Kolej regionalna w bezpośredniej konkurencji z transportem drogowym stoi w Polsce z ww. względów na przegranej z góry pozycji. Za przejazd autobusem po drogach publicznych przedsiębiorca nie płaci żadnej opłaty kilometrowej (wyłaczając autostrady płatne). Z rozważań tych nie można wyłączyć kosztu uzyskania i przedłużenia licencji (w przypadku transportu kolejowego jest to kosztowna i żmudna procedura), ubezpieczeń, a także akcyzy i podatku drogowego (!) zawartego w paliwie, które musimy ponieść niezależnie od tego, czy chcemy wozić pasażerów autobusem po drogach, czy spalinowym pociągiem po torach. Wysokie stawki za dostęp do infrastruktury opłaca w województwie śląskim (a w każdym razie - stara się to czynić) zatem jedynie "bezkonkurencyjny" przewoźnik PKP PR.

Czy i kiedy doczekamy konkurencji w sektorze kolejowych przewozów regionalnych na Górnym Śląsku, nie wiadomo. Konkurencja powstała dla PKP PR jak dotychczas jedynie na Pomorzu (PKP SKM, spółka z grupy PKP) i Mazowszu (Koleje Mazowieckie i SKM Warszawa) - w pierwszym przypadku jest to konkurencja między spółkami holdingu PKP, w drugim: spółka z udziałem samorządu województwa i PKP (KM) oraz spółka komunalna (SKM Warszawa). Trudno dziś jeszcze powiedzieć, na ile pasażerowie zyskali na konkurencji w tych regionach, w każdym razie z pewnością nie stracili w porównaniu z województwami "skazanymi" na monopol PKP.

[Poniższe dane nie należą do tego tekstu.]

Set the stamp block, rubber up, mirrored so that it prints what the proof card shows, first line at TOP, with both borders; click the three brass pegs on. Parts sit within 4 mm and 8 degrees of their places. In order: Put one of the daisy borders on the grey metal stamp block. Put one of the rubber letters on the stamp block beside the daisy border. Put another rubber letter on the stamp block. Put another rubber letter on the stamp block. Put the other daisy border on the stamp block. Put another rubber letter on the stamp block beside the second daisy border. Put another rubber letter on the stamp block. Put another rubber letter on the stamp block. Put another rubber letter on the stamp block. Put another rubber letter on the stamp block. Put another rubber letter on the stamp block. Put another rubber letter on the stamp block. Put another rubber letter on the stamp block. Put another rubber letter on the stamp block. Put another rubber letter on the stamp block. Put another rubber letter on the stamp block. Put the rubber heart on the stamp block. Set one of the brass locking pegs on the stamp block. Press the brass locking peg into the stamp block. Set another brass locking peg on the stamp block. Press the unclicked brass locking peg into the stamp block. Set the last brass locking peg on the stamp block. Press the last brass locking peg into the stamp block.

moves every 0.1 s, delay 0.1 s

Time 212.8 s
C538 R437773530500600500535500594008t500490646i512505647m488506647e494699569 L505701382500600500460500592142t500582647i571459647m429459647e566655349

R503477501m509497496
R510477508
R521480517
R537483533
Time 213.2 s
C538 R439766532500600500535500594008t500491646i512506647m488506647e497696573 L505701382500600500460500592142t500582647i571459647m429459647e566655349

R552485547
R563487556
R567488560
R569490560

W sytuacji trwania kolejowego monopolu najmniej do powiedzenia ma pasażer, którego zadowolenie jest miarą jakości przewozów regionalnych. Jak jego zdaniem powinny wyglądać współczesne koleje regionalne Śląska? Dobre wrażenie robi wzór Czech, a jeszcze lepsze - Niemiec: koleje regionalne kursują tam często i rytmicznie, skomunikowane z transportem miejskim, przy podmiejskich stacjach istnieją bezpieczne i tanie parkingi dla samochodów w systemie "Park&Ride" oraz wypożyczalnie rowerów (na dużych dworcach także samochodów). Taryfa ujednolicona jest na obszarach aglomeracji czy konurbacji miejskich z taryfą lokalnych związków komunikacyjnych. Pasażerów przyciąga szereg udogodnień takich jak atrakcyjne cenowo bilety strefowo-czasowe, dzienne, rodzinne, turystyczne, a nade wszystko grupowe bilety regionalne pozwalające podróżować 5 osobom na terenie całego kraju związkowego (odpowiednik polskiego województwa) przez cały dzień kolejami i środkami miejskiego transportu publicznego. W weekendy podobny bilet obejmuje pociągi regionalne na terenie całego kraju.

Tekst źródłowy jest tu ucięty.